Throughout the interviews, participants engaged in locating ‘Chineseness’ through (re)articulating immediate connections to the Middle Kingdom in the Central Plain of China. A sense of more or less attachment was then developed accordingly.
Alice from Hubei province described that the true East refers mainly to areas influenced by Confucianism, a culture developed in the Yellow River basin area. Annie from Yunnan explained that “Yellow River, Huaxia [China] or Zhongyuan [the China Central Plain] is where the Chinese people started.” All participants perceived this location, which was believed to be where the Han people resided, as the origin and foundation of the Chinese. In one group discussion, Yen expressed her feeling that she was not authentic Chinese.
Maybe [because I received] an education in Cantonese [here in Guangdong], which is different [from Mandarin], I am unfamiliar with the inland [Chinese] culture, which is closer to the [Chinese Communist] Party. I know more about daily life habits in and information about Hong Kong. I [feel] like I didn’t cultivate the rich Chinese traditions because sometimes I wonder if I am truly Chinese (laugh). For example, if someone in class mentions something in Beijing, those from Hebei [or] Henan provinces [closer to the China Central Plain] would know it, but it feels like such a remote and distant place to me. I don’t know enough to even hold a conversation.
Tina, who was born in the north and relocated to Guangdong at a young age, continued:
I [think] that is because Yen was born in Guangdong, which belongs to嶺南地帶 (the Lingnan area);we all know that a long time ago people from Zhongyuan viewed people from the Lingnan area as barbarians who lived in this uncivilized land and belonged to an underdeveloped stage. Nowadays, the business ambiance is more developed here [in the Lingnan area], and it is in contrast to that of the north [with greater culture]. I think this mentality still exists... only we hide this feeling well, and nobody shows it.
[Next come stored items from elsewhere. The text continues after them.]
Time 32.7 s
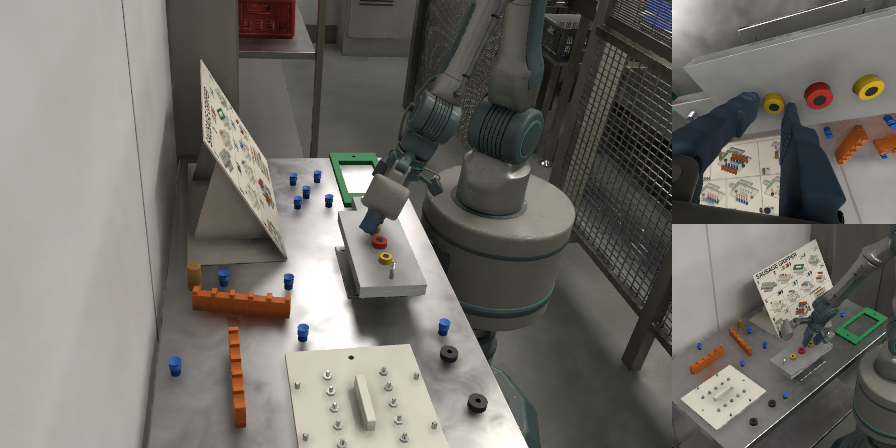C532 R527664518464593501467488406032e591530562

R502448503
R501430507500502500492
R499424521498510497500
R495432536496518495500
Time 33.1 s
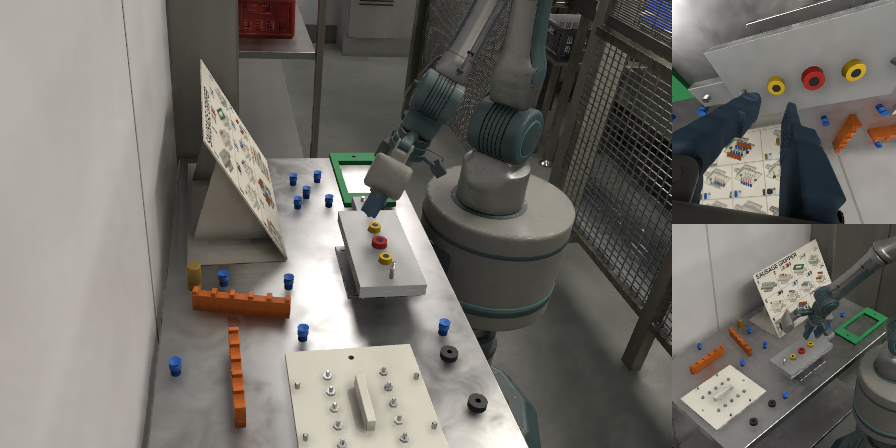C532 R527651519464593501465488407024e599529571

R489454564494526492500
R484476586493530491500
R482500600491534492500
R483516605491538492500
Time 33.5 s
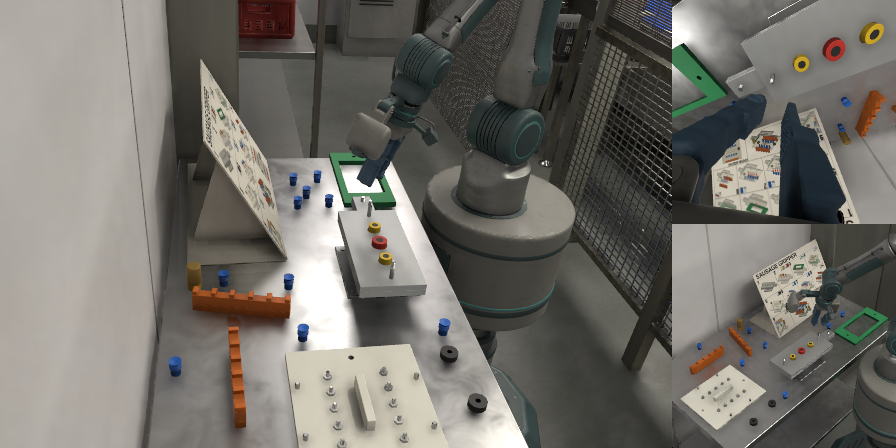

In another group, Luna from Zhejiang province explained, “Guangdong is farther away from the capital city [Beijing] and culturally is influenced by Hong Kong and Macaw due to their proximity.”With its historical legacy juxtaposed with recent economic prosperity in the southern coastal cities, the Lingnan area has increased rifts between the nativist traditionalists and “urban industrial [and cosmopolitan] elites” (Zhao 2010:545) in terms of who represents the real Chinese.
Historically, Zhongyuan in the China Central Plain, has been treated as the Middle Kingdom occupied by the Han people who were perceived as “more civilized” and surrounded by “uncultured groups” (Dikötter 1992). The participants painted an ideal ‘Chineseness’ located in the central/northern part of China where the Chinese polity resides. Coupled with a sense of admiration and hope bestowed upon the east, this region then was envisioned as a pivotal space from which the sun rises. This imagined yet ubiquitously felt authentic ‘Chineseness’ is in the northeast where “the rich Chinese tradition,” in Yen’s words, is cultivated and embodied. Participants used descriptions such as “you can feel the differences” between people who are from the Central Plain and those who are not.
Alice described a Uyghur friend she met in her visit to the Xinjiang Uyghur Autonomous Region in the far northwest and this friend’s “adventurous spirit” that led her to camp out and hunt for a goat in her early teenage years. Alice expressed how she had trouble relating to her friend’s “unthinkable” and “wild” behaviors because she felt they were incongruent with ‘Chineseness’, or rather Han-ness. In this rationale, her friend’s lifestyle, different from hers as a Han person, was othered and exoticized as unrecognizable as Chinese.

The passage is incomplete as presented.